POUR CES MOTIFS, LE TRIBUNAL :

[37]   DIMINUE le loyer d’une somme finale et globale de 3 000 $ pour la période allant du 1er mai 2018 au 29 août 2020;

Et, en conséquence :

[38]   CONDAMNE la locatrice à payer au locataire la somme de 3 000 $ à titre de diminution de loyer finale et globale du 1er mai 2018 au 29 août 2020;

[39]   CONDAMNE la locatrice à payer au locataire une somme additionnelle de 300 $, avec les intérêts et l’indemnité additionnelle prévue à l’article 1619 du Code civil du Québec, à compter du 1er mai 2018;

[40]   REJETTE la demande quant aux autres conclusions.

 

 

 

 

 

 

 

 

Isabelle Hébert

 

Présence(s) :

le locataire

Me Audrey Lanctôt, avocate de la locatrice

Date de l’audience :  

19 octobre 2020

 

 

 


 



[1] Demande amendée verbalement à l’audience.

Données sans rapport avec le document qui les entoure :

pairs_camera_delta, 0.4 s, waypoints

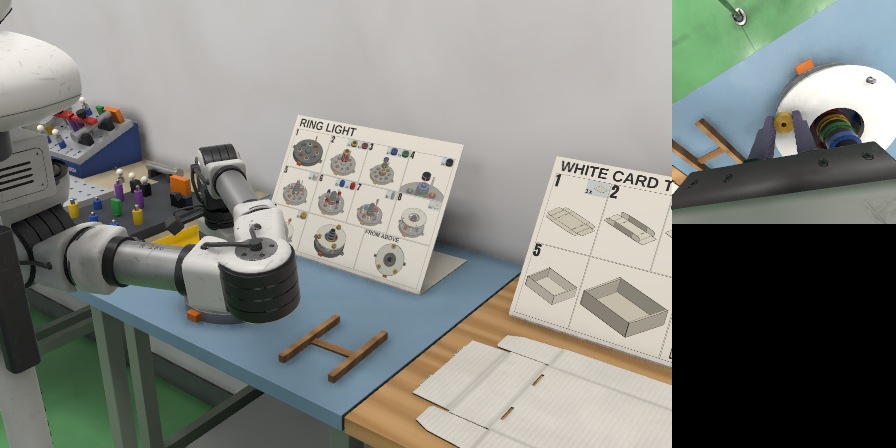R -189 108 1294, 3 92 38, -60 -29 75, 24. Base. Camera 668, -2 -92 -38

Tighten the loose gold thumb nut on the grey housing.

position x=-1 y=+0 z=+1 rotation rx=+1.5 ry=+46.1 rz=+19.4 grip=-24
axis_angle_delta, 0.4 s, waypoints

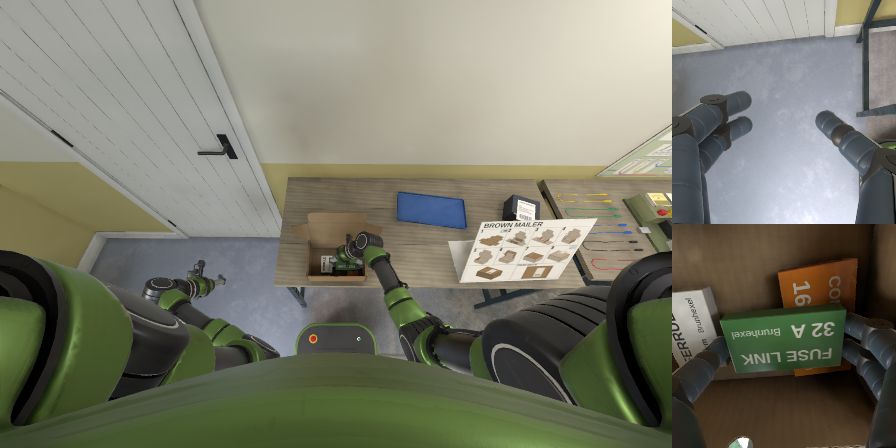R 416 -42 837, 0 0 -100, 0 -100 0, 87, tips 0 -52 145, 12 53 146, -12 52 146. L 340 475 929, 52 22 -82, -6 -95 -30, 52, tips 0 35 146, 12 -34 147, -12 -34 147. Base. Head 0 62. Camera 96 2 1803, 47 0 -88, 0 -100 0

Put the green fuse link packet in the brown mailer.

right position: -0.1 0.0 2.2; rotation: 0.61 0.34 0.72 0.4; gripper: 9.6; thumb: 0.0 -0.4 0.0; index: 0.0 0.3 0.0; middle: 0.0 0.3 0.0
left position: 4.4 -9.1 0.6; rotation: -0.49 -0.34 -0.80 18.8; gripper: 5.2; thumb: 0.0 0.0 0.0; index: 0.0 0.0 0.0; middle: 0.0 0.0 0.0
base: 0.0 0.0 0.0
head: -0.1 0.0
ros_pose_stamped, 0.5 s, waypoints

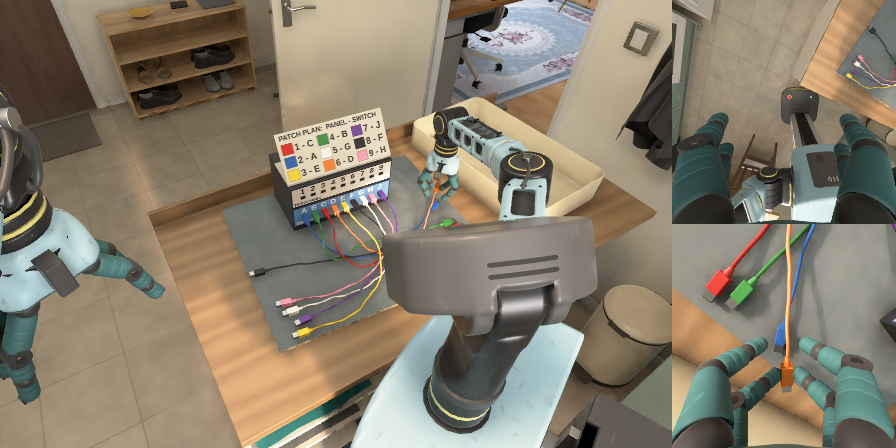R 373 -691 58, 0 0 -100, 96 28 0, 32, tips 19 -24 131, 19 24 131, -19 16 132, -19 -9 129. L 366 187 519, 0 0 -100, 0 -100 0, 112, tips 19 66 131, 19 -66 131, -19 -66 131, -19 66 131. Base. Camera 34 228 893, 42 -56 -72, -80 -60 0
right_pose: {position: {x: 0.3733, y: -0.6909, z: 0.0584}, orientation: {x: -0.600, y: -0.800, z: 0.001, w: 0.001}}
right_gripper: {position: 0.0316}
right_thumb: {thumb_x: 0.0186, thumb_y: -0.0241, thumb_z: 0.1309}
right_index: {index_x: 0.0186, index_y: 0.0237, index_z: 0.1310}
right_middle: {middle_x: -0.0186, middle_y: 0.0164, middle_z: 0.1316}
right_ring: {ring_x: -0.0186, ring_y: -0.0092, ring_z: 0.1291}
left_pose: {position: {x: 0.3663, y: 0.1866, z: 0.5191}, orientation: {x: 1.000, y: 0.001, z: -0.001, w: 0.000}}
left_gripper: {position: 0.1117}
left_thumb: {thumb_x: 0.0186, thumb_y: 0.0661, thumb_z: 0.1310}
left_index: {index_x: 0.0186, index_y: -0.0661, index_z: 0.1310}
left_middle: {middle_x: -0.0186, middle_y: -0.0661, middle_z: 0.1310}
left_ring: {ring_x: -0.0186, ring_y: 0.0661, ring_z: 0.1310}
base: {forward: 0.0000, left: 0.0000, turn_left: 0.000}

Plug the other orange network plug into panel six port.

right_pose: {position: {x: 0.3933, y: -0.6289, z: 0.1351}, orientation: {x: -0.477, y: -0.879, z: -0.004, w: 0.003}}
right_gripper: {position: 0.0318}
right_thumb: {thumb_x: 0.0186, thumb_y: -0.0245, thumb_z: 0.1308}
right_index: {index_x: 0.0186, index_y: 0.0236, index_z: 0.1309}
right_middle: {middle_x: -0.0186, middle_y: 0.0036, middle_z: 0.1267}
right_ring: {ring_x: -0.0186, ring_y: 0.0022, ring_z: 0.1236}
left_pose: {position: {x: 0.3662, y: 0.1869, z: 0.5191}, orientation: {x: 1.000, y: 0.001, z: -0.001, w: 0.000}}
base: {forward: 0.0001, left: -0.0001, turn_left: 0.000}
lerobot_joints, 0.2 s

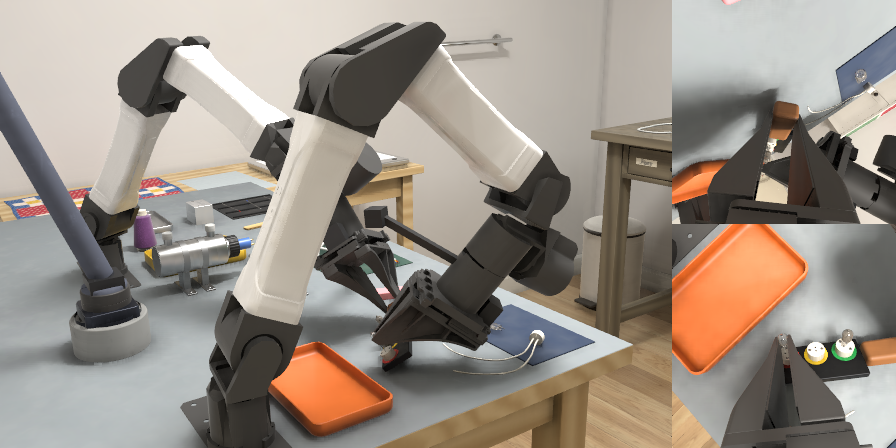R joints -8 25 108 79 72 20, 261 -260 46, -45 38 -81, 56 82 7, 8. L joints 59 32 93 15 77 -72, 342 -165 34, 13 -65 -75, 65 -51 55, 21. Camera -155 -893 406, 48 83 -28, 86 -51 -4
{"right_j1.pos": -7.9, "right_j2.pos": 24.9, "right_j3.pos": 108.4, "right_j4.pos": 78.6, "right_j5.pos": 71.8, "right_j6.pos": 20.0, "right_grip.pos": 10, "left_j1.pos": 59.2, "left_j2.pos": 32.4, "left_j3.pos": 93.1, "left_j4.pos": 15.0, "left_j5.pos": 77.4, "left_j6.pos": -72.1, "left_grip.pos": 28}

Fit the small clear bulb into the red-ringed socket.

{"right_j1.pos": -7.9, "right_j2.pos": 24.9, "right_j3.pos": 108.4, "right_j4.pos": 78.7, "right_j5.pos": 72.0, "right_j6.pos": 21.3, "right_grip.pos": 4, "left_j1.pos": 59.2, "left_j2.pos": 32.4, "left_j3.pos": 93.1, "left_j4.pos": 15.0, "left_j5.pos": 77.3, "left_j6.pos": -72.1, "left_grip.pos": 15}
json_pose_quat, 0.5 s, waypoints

[2] Art. 2803 et 2804 C.c.Q.

[3] Art. 1910, 1854 et 1864 C.c.Q.

[4] Art. 1863 C.c.Q.

[5] Denis Lamy, La diminution de loyer, Wilson & Lafleur Ltée, 2004, p. 29-30.

[6] 2020 QCTAL 1852.

[7] Art. 1854 et 1910 C.c.Q.

[8] Précité note 6, p. 19 et ss.

[9] Mirza c. Chowdhury, 2013 QCRDL 38512.